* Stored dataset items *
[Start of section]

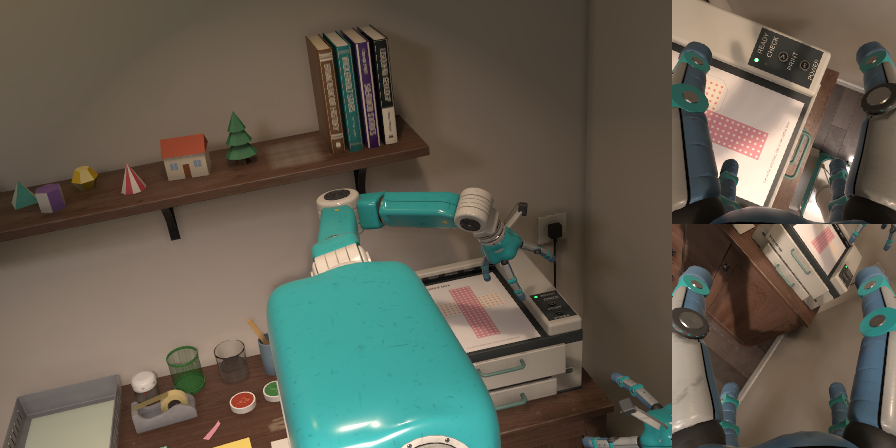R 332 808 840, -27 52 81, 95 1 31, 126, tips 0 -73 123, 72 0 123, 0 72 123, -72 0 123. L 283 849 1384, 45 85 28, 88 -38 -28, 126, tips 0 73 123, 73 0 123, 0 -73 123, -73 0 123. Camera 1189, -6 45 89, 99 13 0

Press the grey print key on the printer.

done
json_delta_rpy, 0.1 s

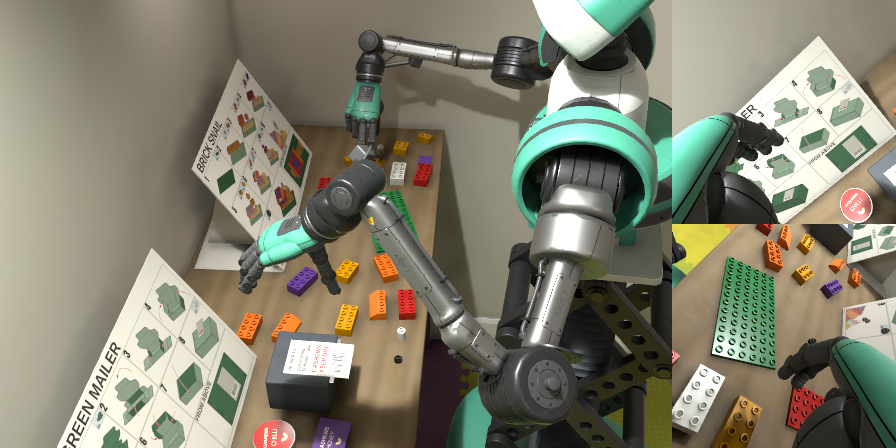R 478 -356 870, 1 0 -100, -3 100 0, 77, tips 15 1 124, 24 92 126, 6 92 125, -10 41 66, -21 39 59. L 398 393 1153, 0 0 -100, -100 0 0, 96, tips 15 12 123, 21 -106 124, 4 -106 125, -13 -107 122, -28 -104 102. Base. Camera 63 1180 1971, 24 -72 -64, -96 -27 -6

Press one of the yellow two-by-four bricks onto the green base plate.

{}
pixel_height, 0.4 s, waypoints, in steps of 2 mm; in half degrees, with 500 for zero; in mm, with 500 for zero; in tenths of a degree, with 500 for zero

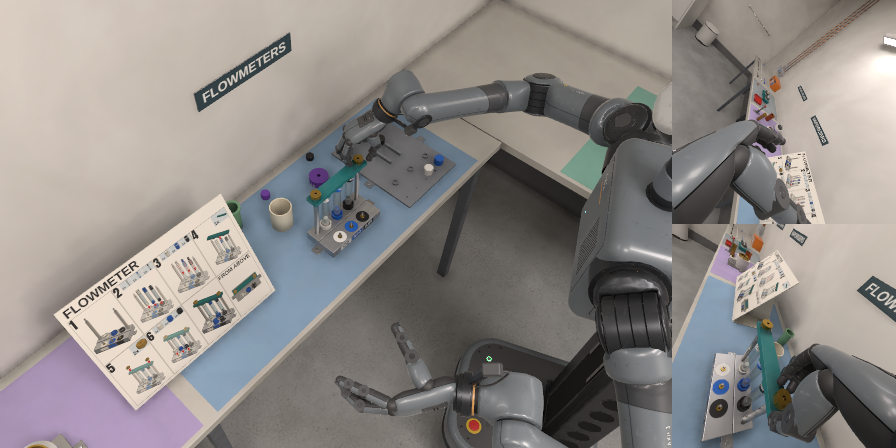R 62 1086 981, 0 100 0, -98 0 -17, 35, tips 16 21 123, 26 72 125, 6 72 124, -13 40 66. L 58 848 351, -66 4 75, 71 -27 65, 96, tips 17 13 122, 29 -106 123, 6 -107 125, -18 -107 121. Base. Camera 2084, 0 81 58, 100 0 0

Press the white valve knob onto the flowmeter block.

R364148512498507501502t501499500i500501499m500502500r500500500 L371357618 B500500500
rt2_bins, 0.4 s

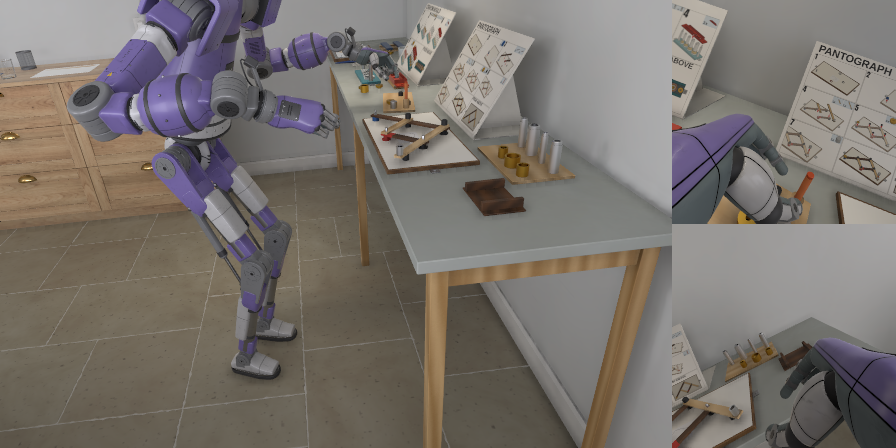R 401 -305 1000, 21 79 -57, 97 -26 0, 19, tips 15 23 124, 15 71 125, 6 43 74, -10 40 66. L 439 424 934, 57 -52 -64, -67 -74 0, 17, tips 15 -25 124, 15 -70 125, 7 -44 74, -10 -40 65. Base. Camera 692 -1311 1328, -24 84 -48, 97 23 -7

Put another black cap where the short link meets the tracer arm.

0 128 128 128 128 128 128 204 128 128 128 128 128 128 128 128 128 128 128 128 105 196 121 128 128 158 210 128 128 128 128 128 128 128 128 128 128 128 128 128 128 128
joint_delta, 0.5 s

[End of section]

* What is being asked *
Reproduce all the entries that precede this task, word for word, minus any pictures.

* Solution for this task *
R 332 808 840, -27 52 81, 95 1 31, 126, tips 0 -73 123, 72 0 123, 0 72 123, -72 0 123. L 283 849 1384, 45 85 28, 88 -38 -28, 126, tips 0 73 123, 73 0 123, 0 -73 123, -73 0 123. Camera 1189, -6 45 89, 99 13 0

Press the grey print key on the printer.

done
json_delta_rpy, 0.1 s

R 478 -356 870, 1 0 -100, -3 100 0, 77, tips 15 1 124, 24 92 126, 6 92 125, -10 41 66, -21 39 59. L 398 393 1153, 0 0 -100, -100 0 0, 96, tips 15 12 123, 21 -106 124, 4 -106 125, -13 -107 122, -28 -104 102. Base. Camera 63 1180 1971, 24 -72 -64, -96 -27 -6

Press one of the yellow two-by-four bricks onto the green base plate.

{}
pixel_height, 0.4 s, waypoints, in steps of 2 mm; in half degrees, with 500 for zero; in mm, with 500 for zero; in tenths of a degree, with 500 for zero

R 62 1086 981, 0 100 0, -98 0 -17, 35, tips 16 21 123, 26 72 125, 6 72 124, -13 40 66. L 58 848 351, -66 4 75, 71 -27 65, 96, tips 17 13 122, 29 -106 123, 6 -107 125, -18 -107 121. Base. Camera 2084, 0 81 58, 100 0 0

Press the white valve knob onto the flowmeter block.

R364148512498507501502t501499500i500501499m500502500r500500500 L371357618 B500500500
rt2_bins, 0.4 s

R 401 -305 1000, 21 79 -57, 97 -26 0, 19, tips 15 23 124, 15 71 125, 6 43 74, -10 40 66. L 439 424 934, 57 -52 -64, -67 -74 0, 17, tips 15 -25 124, 15 -70 125, 7 -44 74, -10 -40 65. Base. Camera 692 -1311 1328, -24 84 -48, 97 23 -7

Put another black cap where the short link meets the tracer arm.

0 128 128 128 128 128 128 204 128 128 128 128 128 128 128 128 128 128 128 128 105 196 121 128 128 158 210 128 128 128 128 128 128 128 128 128 128 128 128 128 128 128
joint_delta, 0.5 s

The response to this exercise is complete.